Note, in this case, how there is no space between the "!"
character and the "s" which begins the substitution command. You
should NOT put a space in there; it's yet another exception (sigh
...) to some of the rules about using spaces in commands which
precede substitution commands. Maybe it's a bug in this version
of SED - beats me. But here you can't have a space to the right
of the "!". If you want to include a space, you have to do it
this way:
sed "1,2 !s/./X/g" inputfile
File U-SED-IT.1 - about SED - Copyright 1990 Mike Arst Page: 19
and on the command line, double quote marks would have to delimit
the entire substitution instruction, including the "except for"
part. Notice how the space was located: to the *left* of the "!".
As with other address specifications, you can specify "except
for" by reference to text on a line, not merely by line numbers:
sed /how/,/case/!s/./X/g inputfile
Result:
Hello, how are ya?
What business is it of yours how I am?
Well, in that case I don't care how you are.
XXXXXXXXXXXXXXXXXXX
That is: except for lines found to contain "how," and down to the
first line which contains "case" - but no farther than that -
find any character and replace it with "X."
As it turned out the range of lines to be *omitted* from the
operation included all but the last line.

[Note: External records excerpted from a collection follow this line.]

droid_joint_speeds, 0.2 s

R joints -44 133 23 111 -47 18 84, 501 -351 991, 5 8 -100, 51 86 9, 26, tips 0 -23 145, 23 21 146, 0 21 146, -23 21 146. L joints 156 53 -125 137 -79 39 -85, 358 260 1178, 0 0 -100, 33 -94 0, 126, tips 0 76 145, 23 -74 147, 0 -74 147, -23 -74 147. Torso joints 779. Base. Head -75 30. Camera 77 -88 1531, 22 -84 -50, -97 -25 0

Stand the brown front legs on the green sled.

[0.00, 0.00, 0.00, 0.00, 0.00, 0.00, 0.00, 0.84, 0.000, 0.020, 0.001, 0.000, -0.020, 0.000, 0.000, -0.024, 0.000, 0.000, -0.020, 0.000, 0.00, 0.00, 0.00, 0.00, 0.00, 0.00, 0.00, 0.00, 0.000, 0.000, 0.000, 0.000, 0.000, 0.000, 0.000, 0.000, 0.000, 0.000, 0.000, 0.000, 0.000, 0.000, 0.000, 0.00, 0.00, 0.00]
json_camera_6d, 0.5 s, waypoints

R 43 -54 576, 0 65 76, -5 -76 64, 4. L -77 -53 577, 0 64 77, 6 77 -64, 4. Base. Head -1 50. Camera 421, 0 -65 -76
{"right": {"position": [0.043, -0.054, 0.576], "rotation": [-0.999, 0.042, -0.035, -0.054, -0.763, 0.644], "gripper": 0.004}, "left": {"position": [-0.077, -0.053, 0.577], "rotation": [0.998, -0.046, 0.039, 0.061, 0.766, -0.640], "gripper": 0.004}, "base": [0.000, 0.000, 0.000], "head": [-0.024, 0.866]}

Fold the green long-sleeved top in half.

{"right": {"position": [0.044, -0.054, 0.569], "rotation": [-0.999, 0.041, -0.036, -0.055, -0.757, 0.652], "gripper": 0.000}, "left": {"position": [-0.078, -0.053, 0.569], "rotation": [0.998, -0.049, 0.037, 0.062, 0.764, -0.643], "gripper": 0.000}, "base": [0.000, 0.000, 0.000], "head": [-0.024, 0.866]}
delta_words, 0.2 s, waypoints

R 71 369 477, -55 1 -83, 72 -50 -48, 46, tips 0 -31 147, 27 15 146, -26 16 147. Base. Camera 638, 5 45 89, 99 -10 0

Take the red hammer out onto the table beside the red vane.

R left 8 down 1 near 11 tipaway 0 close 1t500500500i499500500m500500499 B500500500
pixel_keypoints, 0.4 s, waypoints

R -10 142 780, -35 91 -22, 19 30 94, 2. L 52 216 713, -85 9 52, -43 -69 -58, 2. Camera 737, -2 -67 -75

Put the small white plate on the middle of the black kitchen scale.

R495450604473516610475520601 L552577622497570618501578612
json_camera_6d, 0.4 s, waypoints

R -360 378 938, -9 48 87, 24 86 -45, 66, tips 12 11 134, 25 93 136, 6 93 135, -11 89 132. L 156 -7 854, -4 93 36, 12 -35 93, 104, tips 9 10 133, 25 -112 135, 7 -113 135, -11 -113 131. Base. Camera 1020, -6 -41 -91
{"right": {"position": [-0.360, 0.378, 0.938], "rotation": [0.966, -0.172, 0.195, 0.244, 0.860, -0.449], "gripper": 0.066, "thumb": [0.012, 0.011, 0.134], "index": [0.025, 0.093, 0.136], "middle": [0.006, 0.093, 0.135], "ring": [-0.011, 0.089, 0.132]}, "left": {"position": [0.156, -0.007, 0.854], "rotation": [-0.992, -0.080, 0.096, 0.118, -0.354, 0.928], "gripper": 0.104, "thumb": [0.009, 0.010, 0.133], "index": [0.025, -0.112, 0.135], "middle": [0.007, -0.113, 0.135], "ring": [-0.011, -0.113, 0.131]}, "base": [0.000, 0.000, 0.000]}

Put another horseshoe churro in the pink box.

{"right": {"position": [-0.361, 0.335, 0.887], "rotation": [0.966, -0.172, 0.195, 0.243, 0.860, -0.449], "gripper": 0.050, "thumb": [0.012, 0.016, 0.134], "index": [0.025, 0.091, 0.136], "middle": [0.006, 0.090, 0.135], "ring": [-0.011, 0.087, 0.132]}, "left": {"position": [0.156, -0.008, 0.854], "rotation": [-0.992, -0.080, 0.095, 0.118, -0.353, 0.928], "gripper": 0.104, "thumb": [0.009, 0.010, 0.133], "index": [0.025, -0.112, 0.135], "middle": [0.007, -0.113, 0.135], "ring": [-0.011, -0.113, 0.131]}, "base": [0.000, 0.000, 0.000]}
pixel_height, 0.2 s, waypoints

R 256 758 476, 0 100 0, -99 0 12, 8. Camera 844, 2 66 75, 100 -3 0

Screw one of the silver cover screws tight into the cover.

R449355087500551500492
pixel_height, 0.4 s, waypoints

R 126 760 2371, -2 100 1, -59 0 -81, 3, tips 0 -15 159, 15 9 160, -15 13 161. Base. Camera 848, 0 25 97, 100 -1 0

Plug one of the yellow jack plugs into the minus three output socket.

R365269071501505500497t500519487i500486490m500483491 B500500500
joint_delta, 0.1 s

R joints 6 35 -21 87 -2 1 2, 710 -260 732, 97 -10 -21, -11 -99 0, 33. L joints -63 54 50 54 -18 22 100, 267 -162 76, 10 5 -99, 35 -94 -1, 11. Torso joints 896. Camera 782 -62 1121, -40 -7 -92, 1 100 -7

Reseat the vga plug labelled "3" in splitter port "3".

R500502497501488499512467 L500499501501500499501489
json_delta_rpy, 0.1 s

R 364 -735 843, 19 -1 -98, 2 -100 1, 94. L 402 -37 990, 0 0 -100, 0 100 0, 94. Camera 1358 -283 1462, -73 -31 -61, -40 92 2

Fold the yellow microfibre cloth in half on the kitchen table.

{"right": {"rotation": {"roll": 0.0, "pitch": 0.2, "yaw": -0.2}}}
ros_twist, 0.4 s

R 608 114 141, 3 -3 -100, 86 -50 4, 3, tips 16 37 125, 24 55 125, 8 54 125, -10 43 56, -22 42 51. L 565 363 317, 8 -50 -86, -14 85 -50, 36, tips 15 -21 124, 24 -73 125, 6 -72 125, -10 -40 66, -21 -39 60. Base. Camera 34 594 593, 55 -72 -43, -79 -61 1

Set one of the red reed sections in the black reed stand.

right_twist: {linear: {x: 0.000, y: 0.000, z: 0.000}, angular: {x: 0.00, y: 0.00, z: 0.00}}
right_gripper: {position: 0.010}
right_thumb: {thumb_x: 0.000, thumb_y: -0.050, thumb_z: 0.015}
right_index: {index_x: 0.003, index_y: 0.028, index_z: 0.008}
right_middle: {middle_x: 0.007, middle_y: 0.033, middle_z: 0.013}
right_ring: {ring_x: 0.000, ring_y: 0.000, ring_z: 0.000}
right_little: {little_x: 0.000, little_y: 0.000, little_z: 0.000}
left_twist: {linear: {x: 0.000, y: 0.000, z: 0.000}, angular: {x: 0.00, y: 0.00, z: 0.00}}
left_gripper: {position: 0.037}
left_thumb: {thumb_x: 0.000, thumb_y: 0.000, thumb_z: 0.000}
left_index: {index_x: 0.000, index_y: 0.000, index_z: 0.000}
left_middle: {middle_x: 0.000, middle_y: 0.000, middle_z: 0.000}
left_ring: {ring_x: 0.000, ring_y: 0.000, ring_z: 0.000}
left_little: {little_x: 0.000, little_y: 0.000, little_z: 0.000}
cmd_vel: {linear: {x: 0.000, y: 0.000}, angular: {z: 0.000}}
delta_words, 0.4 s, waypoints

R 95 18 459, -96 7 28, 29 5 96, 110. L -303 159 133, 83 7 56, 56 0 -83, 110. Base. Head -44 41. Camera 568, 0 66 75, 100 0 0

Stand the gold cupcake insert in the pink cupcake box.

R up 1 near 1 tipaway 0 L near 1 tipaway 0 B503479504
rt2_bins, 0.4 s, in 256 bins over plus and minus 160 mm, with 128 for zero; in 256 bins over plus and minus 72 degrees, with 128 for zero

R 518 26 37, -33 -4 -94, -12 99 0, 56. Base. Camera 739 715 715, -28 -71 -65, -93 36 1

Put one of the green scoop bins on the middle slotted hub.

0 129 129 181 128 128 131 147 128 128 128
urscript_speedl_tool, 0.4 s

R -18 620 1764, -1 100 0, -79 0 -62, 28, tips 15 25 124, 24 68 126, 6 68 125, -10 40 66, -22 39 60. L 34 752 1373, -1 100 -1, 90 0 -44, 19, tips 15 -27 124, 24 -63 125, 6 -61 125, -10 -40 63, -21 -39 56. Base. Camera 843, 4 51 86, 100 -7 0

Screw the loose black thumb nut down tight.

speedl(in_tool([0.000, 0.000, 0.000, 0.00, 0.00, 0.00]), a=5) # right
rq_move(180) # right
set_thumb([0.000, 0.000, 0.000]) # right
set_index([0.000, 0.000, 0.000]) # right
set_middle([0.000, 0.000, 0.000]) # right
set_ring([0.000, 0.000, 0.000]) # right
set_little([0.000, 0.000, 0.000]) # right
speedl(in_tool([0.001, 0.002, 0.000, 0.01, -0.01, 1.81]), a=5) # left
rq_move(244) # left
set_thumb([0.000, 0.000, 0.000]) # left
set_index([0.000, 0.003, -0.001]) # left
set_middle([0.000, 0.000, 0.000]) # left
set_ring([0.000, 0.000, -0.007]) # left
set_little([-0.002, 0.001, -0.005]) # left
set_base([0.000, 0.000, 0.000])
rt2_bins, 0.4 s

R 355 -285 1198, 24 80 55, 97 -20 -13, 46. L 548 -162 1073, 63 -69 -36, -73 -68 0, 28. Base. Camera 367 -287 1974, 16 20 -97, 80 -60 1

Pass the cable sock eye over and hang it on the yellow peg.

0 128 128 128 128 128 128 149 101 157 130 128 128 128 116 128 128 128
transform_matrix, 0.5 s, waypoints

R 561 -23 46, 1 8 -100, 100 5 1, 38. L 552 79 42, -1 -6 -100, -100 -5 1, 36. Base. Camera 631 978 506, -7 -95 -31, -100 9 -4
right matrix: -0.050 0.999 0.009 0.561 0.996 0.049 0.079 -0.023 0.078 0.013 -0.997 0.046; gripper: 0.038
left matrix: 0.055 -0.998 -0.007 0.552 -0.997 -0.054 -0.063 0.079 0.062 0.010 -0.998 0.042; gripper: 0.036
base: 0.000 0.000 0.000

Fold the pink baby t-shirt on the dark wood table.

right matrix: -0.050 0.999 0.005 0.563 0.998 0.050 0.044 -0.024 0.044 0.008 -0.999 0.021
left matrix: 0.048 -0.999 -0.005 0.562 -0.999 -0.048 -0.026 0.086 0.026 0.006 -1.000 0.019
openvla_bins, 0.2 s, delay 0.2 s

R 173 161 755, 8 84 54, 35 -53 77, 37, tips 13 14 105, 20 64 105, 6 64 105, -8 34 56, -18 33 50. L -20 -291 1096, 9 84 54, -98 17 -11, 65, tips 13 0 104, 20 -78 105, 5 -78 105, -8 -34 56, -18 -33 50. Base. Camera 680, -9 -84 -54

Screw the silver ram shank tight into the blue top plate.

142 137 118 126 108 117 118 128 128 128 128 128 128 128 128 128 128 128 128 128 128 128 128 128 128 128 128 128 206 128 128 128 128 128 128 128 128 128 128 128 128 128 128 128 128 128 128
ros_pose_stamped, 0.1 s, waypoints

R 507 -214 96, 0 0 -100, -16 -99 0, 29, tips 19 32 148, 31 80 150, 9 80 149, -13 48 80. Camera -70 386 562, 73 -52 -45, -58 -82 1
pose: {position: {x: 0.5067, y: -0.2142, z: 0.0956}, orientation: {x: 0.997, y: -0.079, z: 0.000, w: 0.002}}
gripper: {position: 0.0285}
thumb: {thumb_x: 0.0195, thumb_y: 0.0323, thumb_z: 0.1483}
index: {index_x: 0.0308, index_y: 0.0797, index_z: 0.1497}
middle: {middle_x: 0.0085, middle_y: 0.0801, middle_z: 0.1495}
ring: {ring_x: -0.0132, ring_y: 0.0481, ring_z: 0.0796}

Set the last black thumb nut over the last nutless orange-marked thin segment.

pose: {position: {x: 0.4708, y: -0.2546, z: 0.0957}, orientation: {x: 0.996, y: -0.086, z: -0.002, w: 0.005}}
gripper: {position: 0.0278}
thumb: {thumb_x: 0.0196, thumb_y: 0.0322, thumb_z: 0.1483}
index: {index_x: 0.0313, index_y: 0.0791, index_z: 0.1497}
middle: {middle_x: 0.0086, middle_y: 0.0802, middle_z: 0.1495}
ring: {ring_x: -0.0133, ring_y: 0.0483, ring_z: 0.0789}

And again, you can
combine the two types of "address" instructions:
sed /case/,$!s/./X/g inputfile
Meaning: except for a line containing the word "case" and then
all lines following it, down to the end of the file, substitute
an "X" for any character on each line.
Result:
XXXXXXXXXXXXXXXXXX
XXXXXXXXXXXXXXXXXXXXXXXXXXXXXXXXXXXXXX
Well, in that case I don't care how you are.
Fine by me, turkey.
The number of possible ways of noting exceptions in an address
specification is, as you can imagine, pretty vast. Experiment,
experiment ... and remember that the "except for" statement can
include regular expressions, not just simple ones like those used
up to now in the examples.
MODIFIERS FOR THE SUBSTITUTION COMMAND
"g" modifier - global replacement
I've mentioned already that SED will default to making a *single*
replacement only if you do not tell it to replace a string *every*
time it occurs on a line.
File U-SED-IT.1 - about SED - Copyright 1990 Mike Arst Page: 20
s/hello/HIYA/
If the input file looks like this:
hello goodbye hello goodbye
hello goodbye hello goodbye
The instruction just shown will result in:
HIYA goodbye hello goodbye
HIYA goodbye hello goodbye
But *with* the "g" modifier:
HIYA goodbye HIYA goodbye
HIYA goodbye HIYA goodbye
(Some GNU versions of SED that you might encounter are plagued by
a bug whereby neither the "g" modifier nor the "-g" command-line
switch works at all. The only workaround for it that I know of is
to create a "loop" within a script file. See file SFILES-A.1 for
more about looping.)
Normally when we say "global" in talking about changing a file,
we mean "changes throughout the entire file." That's not the way
to think about it with SED, however. To SED, "global" means
"everywhere on a given line" - which is a lot different, and it's
important to keep the distinction in mind.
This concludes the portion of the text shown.